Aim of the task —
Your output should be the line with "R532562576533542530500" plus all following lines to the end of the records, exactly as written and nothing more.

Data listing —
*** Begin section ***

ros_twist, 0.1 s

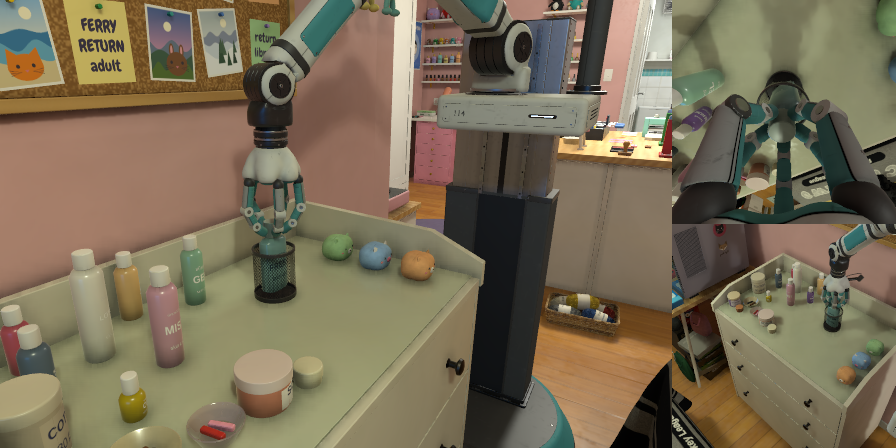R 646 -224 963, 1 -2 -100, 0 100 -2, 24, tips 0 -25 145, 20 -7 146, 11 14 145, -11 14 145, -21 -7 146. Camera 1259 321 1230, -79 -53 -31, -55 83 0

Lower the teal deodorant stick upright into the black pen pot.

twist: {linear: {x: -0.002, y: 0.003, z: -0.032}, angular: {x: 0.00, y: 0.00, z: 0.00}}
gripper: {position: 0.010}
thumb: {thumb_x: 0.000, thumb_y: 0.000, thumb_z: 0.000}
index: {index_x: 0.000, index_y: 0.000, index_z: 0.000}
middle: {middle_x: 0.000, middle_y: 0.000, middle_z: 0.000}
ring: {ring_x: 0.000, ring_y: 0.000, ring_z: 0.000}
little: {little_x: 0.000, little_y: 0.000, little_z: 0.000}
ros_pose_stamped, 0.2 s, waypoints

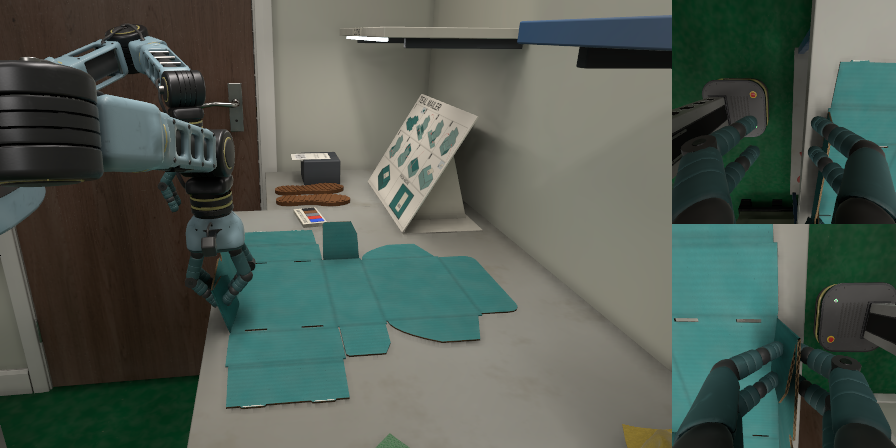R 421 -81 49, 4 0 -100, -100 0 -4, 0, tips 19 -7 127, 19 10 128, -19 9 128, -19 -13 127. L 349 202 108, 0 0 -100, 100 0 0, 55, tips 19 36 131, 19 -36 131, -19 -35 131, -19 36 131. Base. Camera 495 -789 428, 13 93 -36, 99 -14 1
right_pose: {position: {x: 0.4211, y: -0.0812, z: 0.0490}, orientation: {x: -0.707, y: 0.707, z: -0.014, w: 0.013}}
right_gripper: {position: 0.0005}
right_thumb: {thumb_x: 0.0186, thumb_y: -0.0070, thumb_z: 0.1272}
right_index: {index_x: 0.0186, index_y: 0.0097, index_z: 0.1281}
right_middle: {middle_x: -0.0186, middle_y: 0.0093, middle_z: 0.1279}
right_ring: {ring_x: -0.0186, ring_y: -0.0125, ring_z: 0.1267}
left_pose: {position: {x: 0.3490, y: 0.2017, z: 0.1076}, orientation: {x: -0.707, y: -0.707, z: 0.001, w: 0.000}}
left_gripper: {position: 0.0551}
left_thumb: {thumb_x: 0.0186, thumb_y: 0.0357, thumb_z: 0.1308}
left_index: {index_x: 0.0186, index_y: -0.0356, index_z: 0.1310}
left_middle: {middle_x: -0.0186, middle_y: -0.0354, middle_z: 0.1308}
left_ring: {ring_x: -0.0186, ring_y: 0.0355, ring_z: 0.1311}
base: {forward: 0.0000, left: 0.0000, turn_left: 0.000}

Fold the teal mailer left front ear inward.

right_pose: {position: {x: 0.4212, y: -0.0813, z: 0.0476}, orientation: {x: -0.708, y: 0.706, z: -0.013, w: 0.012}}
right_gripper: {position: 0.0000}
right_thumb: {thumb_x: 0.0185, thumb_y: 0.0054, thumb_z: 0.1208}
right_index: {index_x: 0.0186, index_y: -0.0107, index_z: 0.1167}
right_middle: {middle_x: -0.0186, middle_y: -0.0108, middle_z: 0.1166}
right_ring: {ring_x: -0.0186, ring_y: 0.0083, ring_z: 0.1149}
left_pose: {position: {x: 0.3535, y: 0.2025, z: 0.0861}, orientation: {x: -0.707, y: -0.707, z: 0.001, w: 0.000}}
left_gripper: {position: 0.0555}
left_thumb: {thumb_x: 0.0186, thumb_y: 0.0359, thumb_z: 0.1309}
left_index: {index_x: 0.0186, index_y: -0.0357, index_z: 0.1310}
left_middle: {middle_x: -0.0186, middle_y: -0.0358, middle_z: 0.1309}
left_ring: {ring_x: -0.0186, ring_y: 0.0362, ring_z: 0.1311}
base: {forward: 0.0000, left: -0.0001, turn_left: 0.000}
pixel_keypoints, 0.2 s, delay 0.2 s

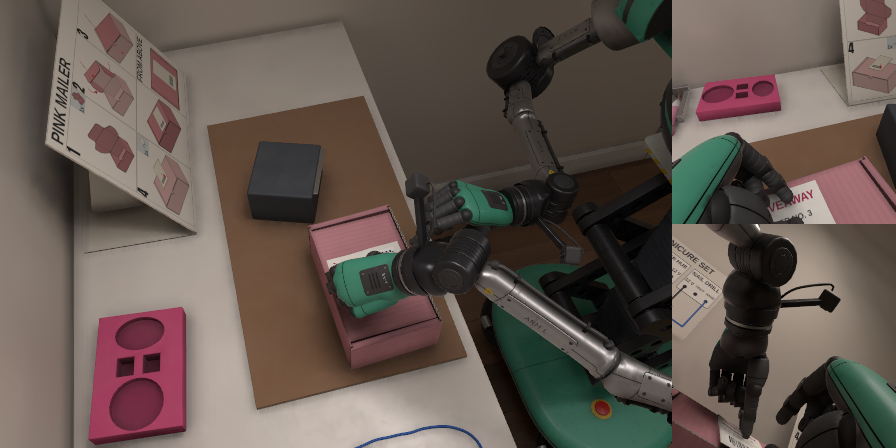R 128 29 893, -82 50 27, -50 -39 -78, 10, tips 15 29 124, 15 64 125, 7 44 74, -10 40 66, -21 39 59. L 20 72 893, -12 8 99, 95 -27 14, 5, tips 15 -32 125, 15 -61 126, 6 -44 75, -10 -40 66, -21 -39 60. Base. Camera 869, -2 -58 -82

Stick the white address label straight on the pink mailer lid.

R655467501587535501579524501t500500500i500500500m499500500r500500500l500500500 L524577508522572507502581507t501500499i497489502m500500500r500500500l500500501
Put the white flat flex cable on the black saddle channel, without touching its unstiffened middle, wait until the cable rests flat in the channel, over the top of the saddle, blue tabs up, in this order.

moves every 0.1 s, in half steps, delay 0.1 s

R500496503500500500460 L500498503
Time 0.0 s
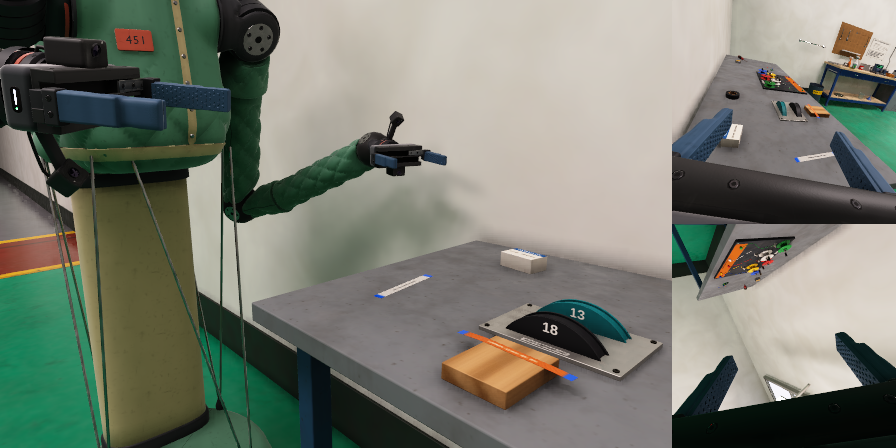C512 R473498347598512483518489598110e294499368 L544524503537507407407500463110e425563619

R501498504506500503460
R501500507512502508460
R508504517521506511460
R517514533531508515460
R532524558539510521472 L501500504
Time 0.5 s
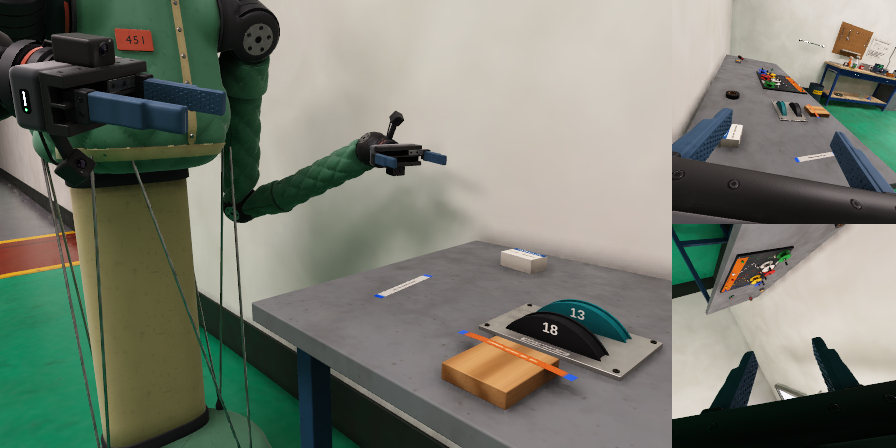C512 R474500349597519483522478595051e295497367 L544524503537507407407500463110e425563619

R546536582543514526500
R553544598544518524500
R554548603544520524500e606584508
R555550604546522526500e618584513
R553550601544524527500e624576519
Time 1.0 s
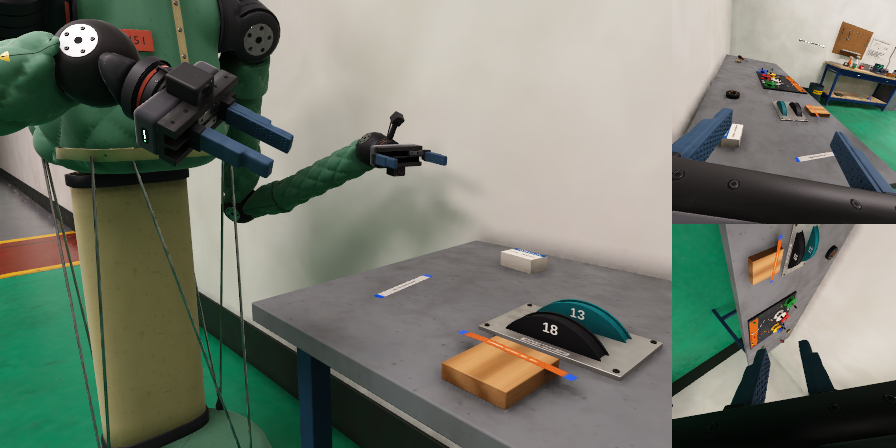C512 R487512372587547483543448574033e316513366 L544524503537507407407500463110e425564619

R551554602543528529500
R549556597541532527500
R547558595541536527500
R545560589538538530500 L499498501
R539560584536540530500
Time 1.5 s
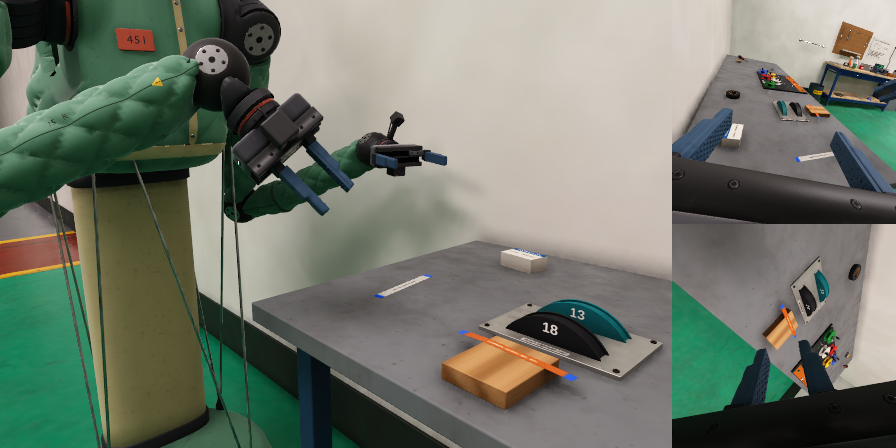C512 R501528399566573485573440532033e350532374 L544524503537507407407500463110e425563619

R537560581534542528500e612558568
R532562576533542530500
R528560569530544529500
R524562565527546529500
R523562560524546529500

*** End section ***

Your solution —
R532562576533542530500
R528560569530544529500
R524562565527546529500
R523562560524546529500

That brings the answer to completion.